Well, about the time our NPR affiliate ran a locally-produced story about this (they've changed their website and it's not online), I started to get alarmed. A few facts worth considering:
- Cascades, the signature hop of the NW and one you find in at least half the beers brewed here, was selling at $1.70 a pound last year, when the last of a backlog was finally exhausted. A month ago they were selling at $10 a pound. The 1,000 acres of Cascades are 300-400 short--and no new acres are being planted.
- Hop supplies from around the world are down, thanks to a hailstorm in Slovenia and a poor crop in the Czech Republic. This will increase pressures on hop supplies coming from the US.
- Hop acreage is down from over 200,000 acres from the 80s into the early 90s to just 123,000 acres now. It takes three years for a hop vine to reach full production.
At the very least, beer is going to cost a lot more for craft brewers to brew: they can't easily substitute varieties, which will cause the supply of certain hops to spike. Where the bigs could take advantage of other types, craft brewers are going to have to bite the bullet and shell out. At the worst, breweries may have to experiment with different varieties and hope to approximate the beer's character. This will hurt bottling breweries more than brewpubs, where variability is embraced. Can you imagine the consequences of a beer like BridgePort IPA having to change its recipe? Oy.
If there's a silver lining for breweries, it's that this may force certain innovations--experimentation with new hop varieties, use of non-hop bittering adjuncts, new, low-hop styles. This would actually be a wonderful thing, but the cost may be high.

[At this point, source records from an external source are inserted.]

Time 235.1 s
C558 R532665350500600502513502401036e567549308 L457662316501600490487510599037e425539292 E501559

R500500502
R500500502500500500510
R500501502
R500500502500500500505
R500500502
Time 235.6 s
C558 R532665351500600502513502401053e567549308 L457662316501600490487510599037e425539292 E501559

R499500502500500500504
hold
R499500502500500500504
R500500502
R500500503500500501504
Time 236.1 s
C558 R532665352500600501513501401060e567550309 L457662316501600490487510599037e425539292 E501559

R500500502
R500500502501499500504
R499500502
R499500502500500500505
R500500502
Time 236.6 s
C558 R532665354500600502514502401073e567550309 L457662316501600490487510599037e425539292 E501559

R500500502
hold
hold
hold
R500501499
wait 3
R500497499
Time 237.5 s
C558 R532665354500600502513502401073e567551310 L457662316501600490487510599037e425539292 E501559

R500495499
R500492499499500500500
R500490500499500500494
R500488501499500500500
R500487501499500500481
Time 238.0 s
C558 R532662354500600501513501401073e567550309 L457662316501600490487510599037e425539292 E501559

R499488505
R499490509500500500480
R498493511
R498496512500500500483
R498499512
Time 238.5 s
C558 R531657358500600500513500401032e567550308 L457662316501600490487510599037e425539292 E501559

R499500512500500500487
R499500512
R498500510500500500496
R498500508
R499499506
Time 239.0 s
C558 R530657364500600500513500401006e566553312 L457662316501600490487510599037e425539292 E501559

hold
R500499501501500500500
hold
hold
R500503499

Brewing isn't a high-margin business. Thanks to the run on ethanol, barley production has lost acreage to corn, which is also driving price increases. Breweries will have to choose whether to cut margins even more or raise prices. If they cut prices, can they stay solvent? And if they raise prices, will they lose market share? Craft breweries will be at a competitive disadvantage to bigger breweries, which can absorb costs more easily. The result could be a downturn in the craft market, and a shakeout that kills off smaller or more unstable brewers. This happened a decade ago, and it was ugly.

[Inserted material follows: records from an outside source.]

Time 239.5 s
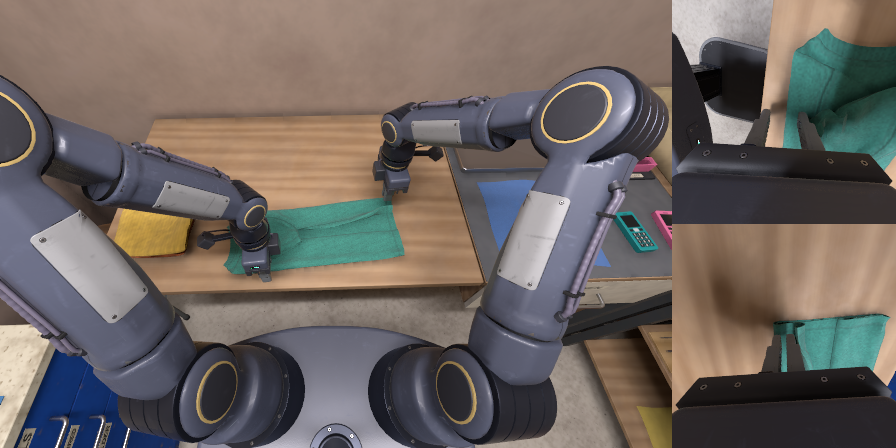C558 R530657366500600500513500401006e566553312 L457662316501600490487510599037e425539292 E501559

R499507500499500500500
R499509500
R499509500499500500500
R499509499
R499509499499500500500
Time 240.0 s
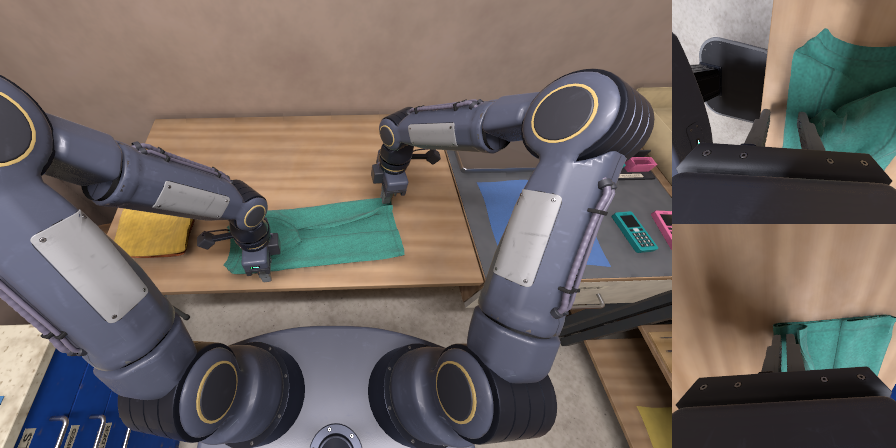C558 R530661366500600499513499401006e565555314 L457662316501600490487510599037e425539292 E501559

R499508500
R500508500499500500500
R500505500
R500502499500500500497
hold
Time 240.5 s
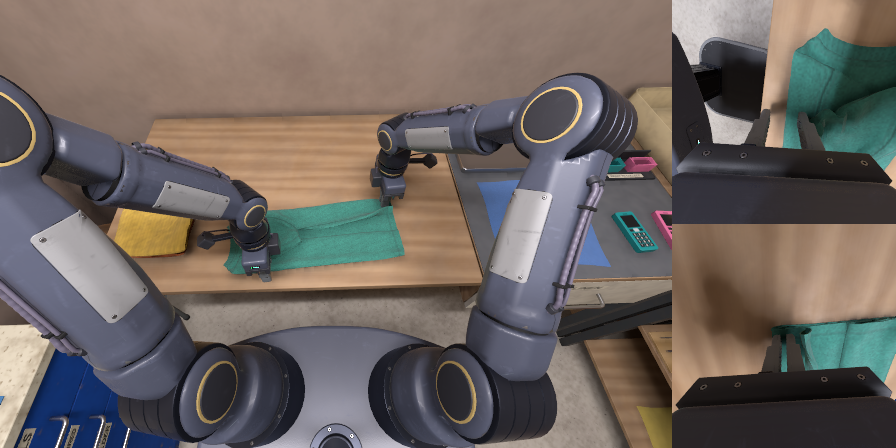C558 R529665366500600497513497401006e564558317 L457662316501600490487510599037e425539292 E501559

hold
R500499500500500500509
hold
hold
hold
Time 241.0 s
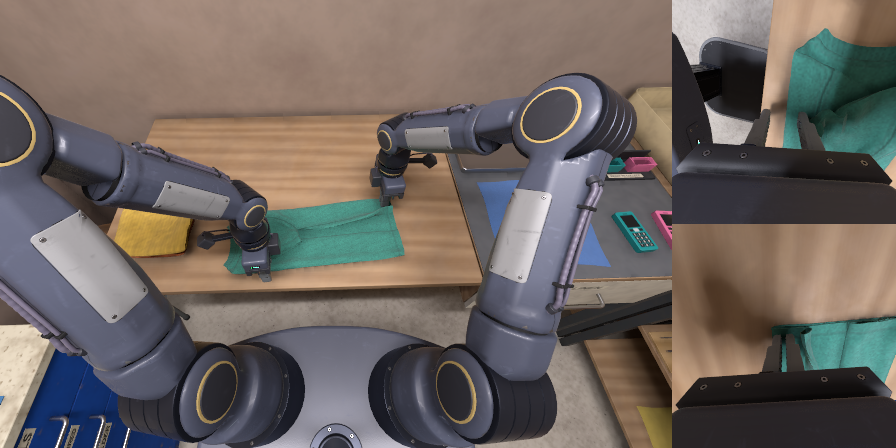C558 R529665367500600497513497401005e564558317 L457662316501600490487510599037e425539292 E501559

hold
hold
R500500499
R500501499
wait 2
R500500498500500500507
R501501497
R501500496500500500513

I'll quit taking this so lightly and try to keep an eye on what's happening. Stay tuned.
Yet another reason why I grow hops at home. I just wish I'd planted more.
ReplyDeleteHappy brewing,
Bad Ben
Before we moved to a new house, I had Chinook, Willamette, and Cascade vines planted, producing more hops than I could use in a year. Unfortunately, the greatest asset of our new home is its dense canopy--anchored by an ancient oak that rises like an arboreal cathedral from our neighbor's yard. Magnificent, forest-like environment, but with no patch that gets direct sun for more than a few hours a day, it's a no-go for hops.
ReplyDeleteI envy you.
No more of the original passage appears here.